Mary Brough(1863-1934)
- Actress
Mary Brough was born Mary Bessie Brough in
London in 1863 from a long theatrical family, eldest daughter of
well-known stage actor Lionel Brough. Mary made her first professional
stage appearance in 1881, her roles varied from the classics to light
comedies and popular melodramas at the Drury Lane Theatre, which
include 'Henry IV', 'David Copperfield', 'Oliver Twist', 'The Brass
Bottle', 'Mr. Wu', 'Lord and Lady Algy', and many more, Mary became
better known at the age of 60 when she appeared in many farces at the
Aldwych Theatre for actor/manager Tom Walls from 1922 such as 'Tons of
Money' alongside Ralph Lynn and Robertson Hare, she made a great
success in the part and became a key member of the team that ran nearly
continuously from 1922 to 1934. Brough appeared in more than 66 movies,
where she was best known for her comic characters often seen as
fearsome cockney women and sometimes aristocratic occasionally
sympathetic and sometimes monstrous, making her film debut in Sidney
Morgan's 'The Brass Bottle' in 1914, her most notable film roles as
Mrs. Cratchit in 'A Christmas Carol' with Charles Rock for the London
Film Co in 1914, as Mrs.
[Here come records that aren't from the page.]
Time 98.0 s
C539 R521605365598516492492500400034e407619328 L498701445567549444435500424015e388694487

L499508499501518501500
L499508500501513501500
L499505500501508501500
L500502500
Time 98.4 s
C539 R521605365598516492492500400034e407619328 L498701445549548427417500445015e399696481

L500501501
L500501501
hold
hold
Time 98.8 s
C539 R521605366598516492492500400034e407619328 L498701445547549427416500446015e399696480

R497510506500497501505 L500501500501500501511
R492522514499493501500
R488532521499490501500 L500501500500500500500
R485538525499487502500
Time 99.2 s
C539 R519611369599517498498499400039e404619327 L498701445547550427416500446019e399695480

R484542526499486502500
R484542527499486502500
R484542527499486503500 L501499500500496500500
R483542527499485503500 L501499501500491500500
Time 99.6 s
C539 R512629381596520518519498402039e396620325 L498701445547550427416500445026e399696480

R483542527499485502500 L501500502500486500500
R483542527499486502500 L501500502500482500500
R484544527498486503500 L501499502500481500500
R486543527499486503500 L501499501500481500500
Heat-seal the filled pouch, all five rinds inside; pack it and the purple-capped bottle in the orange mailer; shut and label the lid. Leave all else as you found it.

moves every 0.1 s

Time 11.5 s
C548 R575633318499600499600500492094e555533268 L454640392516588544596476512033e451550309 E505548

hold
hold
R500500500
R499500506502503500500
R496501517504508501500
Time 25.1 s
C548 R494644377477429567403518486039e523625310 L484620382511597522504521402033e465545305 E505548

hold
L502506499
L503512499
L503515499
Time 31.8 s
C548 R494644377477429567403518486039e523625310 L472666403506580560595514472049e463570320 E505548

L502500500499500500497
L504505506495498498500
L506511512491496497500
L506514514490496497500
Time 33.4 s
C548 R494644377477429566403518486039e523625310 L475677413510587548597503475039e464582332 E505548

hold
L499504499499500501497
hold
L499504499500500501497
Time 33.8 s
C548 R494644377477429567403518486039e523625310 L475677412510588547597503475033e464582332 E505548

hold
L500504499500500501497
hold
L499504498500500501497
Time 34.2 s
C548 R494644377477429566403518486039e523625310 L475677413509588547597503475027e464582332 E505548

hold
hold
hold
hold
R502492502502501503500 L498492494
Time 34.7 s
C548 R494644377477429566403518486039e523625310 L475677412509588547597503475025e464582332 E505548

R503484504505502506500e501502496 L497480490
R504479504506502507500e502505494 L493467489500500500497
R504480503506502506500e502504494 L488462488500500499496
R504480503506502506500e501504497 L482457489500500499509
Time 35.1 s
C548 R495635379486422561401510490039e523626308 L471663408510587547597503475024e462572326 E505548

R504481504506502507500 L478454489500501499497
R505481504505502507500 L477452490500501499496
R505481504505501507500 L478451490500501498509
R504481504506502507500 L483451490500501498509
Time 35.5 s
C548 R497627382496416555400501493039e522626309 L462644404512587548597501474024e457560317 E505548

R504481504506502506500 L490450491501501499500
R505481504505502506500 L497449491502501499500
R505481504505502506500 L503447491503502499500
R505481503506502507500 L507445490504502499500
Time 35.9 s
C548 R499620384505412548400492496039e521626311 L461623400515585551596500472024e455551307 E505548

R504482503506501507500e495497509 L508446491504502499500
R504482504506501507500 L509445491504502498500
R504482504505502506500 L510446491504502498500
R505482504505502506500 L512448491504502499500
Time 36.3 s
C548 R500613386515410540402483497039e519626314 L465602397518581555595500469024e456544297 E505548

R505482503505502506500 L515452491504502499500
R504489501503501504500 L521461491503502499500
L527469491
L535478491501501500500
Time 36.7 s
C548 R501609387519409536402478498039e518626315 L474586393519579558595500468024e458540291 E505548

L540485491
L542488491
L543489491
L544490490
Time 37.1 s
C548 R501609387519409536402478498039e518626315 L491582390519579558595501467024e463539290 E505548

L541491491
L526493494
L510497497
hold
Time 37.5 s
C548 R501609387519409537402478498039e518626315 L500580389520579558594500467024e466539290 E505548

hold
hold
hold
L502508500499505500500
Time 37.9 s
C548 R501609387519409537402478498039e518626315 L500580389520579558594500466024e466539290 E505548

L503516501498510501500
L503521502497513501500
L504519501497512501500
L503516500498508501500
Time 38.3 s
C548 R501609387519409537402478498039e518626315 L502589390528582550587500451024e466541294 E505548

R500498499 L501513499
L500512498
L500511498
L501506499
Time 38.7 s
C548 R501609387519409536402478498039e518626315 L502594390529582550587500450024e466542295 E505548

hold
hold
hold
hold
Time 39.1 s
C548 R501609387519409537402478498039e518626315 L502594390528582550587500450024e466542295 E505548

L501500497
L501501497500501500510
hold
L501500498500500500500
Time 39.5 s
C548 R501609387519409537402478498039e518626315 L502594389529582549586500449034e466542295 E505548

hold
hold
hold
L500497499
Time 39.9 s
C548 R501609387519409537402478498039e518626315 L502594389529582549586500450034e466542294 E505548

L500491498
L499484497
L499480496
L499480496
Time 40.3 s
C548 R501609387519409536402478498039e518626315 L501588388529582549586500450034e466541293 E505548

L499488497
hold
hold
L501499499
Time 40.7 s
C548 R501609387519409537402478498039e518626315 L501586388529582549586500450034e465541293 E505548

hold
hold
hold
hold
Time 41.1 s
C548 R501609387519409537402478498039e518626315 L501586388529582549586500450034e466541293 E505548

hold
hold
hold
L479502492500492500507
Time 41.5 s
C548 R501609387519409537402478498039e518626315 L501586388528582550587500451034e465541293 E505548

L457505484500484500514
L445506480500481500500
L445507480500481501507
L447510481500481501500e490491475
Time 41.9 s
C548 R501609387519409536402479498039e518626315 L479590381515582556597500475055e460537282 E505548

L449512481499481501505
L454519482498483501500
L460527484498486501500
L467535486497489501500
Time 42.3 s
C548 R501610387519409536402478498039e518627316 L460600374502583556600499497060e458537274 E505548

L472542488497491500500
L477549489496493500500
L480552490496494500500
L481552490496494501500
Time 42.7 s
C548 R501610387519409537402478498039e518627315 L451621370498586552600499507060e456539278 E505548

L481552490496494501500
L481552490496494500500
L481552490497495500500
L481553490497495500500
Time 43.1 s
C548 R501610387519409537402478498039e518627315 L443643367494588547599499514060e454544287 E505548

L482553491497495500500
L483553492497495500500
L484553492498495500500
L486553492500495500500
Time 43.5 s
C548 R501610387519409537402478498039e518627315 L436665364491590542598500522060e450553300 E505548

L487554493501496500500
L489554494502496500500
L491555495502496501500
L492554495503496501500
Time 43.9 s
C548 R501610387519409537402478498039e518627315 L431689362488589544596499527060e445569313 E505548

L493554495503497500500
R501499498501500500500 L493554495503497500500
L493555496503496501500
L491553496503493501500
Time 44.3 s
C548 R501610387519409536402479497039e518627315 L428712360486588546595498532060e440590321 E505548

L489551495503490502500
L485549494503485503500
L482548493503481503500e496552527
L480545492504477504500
Lee in George Pearson's 'Squibs' with Betty
Balfour in 1921, as Mrs. Mullet in 'Ton of Money' with Leslie Henson in
1926 and as Mrs. Spoker in 'A Cuckoo in the Nest' with Ralph Lynn in
1933. In 1934 Mary played in a new farce, 'Indoor Fireworks' at the
Aldwych when she was taken ill in her dressing room, she was nursed at
her home in Southwell, South London, where she died at the age of 71.